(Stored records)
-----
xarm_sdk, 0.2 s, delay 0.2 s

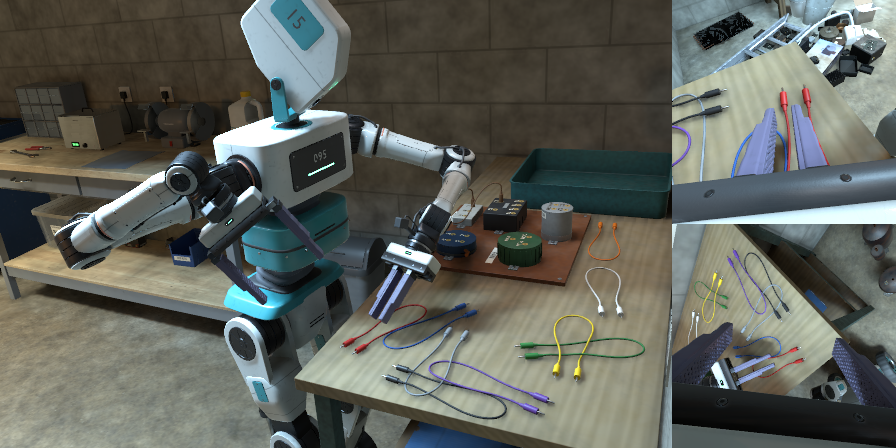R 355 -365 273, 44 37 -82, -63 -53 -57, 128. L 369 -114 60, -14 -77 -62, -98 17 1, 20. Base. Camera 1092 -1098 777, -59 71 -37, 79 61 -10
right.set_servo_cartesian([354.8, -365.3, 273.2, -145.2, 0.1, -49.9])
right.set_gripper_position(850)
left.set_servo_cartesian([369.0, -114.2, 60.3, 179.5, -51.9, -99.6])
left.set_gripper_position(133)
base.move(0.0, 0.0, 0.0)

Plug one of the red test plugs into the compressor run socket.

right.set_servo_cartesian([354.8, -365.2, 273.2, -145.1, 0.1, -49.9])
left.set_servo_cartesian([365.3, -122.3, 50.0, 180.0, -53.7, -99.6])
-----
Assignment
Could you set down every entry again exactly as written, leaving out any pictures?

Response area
xarm_sdk, 0.2 s, delay 0.2 s

R 355 -365 273, 44 37 -82, -63 -53 -57, 128. L 369 -114 60, -14 -77 -62, -98 17 1, 20. Base. Camera 1092 -1098 777, -59 71 -37, 79 61 -10
right.set_servo_cartesian([354.8, -365.3, 273.2, -145.2, 0.1, -49.9])
right.set_gripper_position(850)
left.set_servo_cartesian([369.0, -114.2, 60.3, 179.5, -51.9, -99.6])
left.set_gripper_position(133)
base.move(0.0, 0.0, 0.0)

Plug one of the red test plugs into the compressor run socket.

right.set_servo_cartesian([354.8, -365.2, 273.2, -145.1, 0.1, -49.9])
left.set_servo_cartesian([365.3, -122.3, 50.0, 180.0, -53.7, -99.6])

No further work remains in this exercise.